Email hacking warning for 2025 just got serious
Forget everything you thought you knew about staying safe online. No more telltale signs, no more derisory pretense, no more laughable promises. Imagine if the next email that’s clearly from your friend, family member or colleague is actually fake—but it’s so good you simply cannot tell.
This is the stuff of security nightmares and it’s already coming true—it will shape the new threat landscape. “AI is giving cybercriminals the ability to easily create more personalized and convincing emails and messages that look like they’re from trusted sources,” McAfee warned ahead of 2025, “these types of attacks are expected to grow in sophistication and frequency.” And for Gmail, Outlook, Apple Mail and other leading platforms, the defenses are not yet in place to stop this.

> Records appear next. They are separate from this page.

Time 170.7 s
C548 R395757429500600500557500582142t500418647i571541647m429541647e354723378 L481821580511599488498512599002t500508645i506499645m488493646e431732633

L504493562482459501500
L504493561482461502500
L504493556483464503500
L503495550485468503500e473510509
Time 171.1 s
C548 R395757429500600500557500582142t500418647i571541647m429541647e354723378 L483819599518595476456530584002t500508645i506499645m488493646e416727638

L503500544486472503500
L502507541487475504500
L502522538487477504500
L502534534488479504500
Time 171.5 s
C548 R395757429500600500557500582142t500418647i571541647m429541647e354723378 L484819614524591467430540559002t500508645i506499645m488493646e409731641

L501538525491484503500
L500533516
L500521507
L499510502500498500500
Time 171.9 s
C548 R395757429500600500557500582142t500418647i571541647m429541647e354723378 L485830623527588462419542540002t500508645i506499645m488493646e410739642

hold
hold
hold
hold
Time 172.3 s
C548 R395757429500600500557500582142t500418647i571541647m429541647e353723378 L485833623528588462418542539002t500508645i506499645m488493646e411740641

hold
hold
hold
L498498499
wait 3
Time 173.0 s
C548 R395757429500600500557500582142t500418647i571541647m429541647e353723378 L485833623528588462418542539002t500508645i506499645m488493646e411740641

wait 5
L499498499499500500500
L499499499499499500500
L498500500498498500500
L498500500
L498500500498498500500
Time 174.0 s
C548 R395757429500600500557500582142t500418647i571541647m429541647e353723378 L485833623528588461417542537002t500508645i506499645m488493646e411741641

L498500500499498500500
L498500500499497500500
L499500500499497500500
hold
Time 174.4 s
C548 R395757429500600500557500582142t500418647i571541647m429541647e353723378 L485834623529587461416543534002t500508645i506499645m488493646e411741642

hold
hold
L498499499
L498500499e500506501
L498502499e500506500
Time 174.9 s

And so with 2025 barely a few days old, here’s the first news story of the year reporting exactly that. As per The Financial Times, “an influx of hyper-personalized phishing scams generated by artificial intelligence bots” is on the rise. These attacks are already a security nightmare and will only get worse. The newspaper says major companies including eBay now warn “of the rise of fraudulent emails containing personal details probably obtained through AI analysis of online profiles.”
Check Point warned this would happen in 2025: “Cyber criminals are expected to leverage artificial intelligence to craft highly targeted phishing campaigns and adapt malware in real-time to evade traditional detection mechanisms. Security teams will rely on AI-powered tools… but adversaries will respond with increasingly sophisticated, AI-driven phishing and deepfake campaigns.”
“AI bots can quickly ingest large quantities of data about the tone and style of a company or individual and replicate these features to craft a convincing scam,” says The FT of these latest attacks. “They can also scrape a victim’s online presence and social media activity to determine what topics they may be most likely to respond to—helping hackers generate bespoke phishing scams at scale.”
McAfee’s warning highlights enhanced phishing, with the lures the same albeit the presentation much improved. As such, when you “receive an email that looks identical to one from your bank, asking you to verify your account details” is to ensure you have the usual security hygiene factors in place—2FA, strong and unique passwords or better yet passkeys, never clicking links.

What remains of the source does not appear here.